In Michigan State's case, that means a game against Georgia -- which it last faced on Jan. 1, 2009, in the Cap One Bowl -- and a chance to reverse its miserable bowl fortunes. The Spartans are 2-9 since 1993 in bowl games, including a humiliating 49-7 loss to Alabama last season in the Capital One.

"Our focus is on winning our last football game -- the bowl game," Michigan State coach Mark Dantonio said. "It's important for our seniors, the winningest four-year class in Spartan history, to add a bowl victory to its long list of accomplishments."

The game will offer Georgia's seniors the chance to leave a final impression from careers that featured severe highs and lows.

The Bulldogs' fifth-year seniors were members of a 2007 team that played in the Sugar Bowl and finished second in the nation, followed by a preseason No. 1 ranking in 2008. That team went 10-3 and beat Michigan State in the Capital One Bowl, while the 2009 Bulldogs (8-5) dropped to the Independence Bowl and last year's team (6-7) slipped further down the bowl pecking order to the Liberty Bowl.

This year's seniors presided over a team that claimed Georgia's first SEC East title since 2005 and won 10 consecutive games before Saturday's loss against LSU.

The highs and lows of their careers allowed them to take a philosophical view of this season's good fortunes.

"When we went to the Sugar Bowl in 2007, we thought we should have been going to the national championship, to the Rose Bowl," Georgia senior punter Drew Butler said recently. "I don't want to say we were upset with it, but we thought we deserved better.
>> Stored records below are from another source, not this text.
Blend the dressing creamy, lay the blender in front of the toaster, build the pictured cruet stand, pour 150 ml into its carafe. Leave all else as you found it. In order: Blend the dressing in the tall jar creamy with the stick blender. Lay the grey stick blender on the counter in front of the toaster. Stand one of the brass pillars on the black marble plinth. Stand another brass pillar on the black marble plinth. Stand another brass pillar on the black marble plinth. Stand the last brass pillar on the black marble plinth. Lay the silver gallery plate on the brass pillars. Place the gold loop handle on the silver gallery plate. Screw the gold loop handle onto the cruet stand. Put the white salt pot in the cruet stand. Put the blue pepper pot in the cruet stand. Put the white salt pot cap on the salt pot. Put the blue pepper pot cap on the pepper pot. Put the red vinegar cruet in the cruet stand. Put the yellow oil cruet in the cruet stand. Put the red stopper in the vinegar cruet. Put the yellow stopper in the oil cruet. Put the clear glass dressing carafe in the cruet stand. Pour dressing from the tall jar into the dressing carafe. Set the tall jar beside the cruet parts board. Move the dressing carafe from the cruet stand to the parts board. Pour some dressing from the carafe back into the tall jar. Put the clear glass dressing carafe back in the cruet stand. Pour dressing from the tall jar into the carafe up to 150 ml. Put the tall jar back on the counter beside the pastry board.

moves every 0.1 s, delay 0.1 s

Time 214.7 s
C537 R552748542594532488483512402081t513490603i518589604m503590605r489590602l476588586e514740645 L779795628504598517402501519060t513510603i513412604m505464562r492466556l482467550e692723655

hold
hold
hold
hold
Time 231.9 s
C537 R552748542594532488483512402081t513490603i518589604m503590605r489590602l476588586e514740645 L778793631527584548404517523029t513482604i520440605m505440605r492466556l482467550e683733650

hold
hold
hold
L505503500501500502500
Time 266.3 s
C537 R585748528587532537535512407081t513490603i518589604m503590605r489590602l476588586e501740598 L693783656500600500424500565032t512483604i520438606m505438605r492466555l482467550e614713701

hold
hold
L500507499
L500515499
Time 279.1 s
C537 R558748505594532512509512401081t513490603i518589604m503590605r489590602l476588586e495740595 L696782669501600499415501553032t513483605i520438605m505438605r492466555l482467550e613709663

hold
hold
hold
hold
Then you go to the Capital One Bowl the next year and you want to be back to the Sugar Bowl. And then you go to Shreveport and Memphis back to back and you just want to be back in Florida.

"So you learn to take those experiences not for granted, and having that sort of maturity that's taken you through the highs and lows, you understand where you've been and what you need to do to get back to where you want to be."

The Bulldogs didn't quite make it back to where they wanted to be, but playing on Jan. 2 is a major step in a positive direction. They hope to use this bowl experience to send them into 2012 in better position than the shaky ground they occupied after losing to UCF in last year's Liberty Bowl, clinching Georgia's first losing season since 1996.

"I'm really excited for our team and especially our seniors with the opportunity to play in Tampa, which is one of the premier January bowl games," Georgia coach Mark Richt said. "We were fortunate to play in this game back in 2005 and had a terrific experience. This will be the first time the members of our team have the opportunity to play in Tampa, and playing a top-quality opponent like Michigan State will be a challenge we'll look forward to."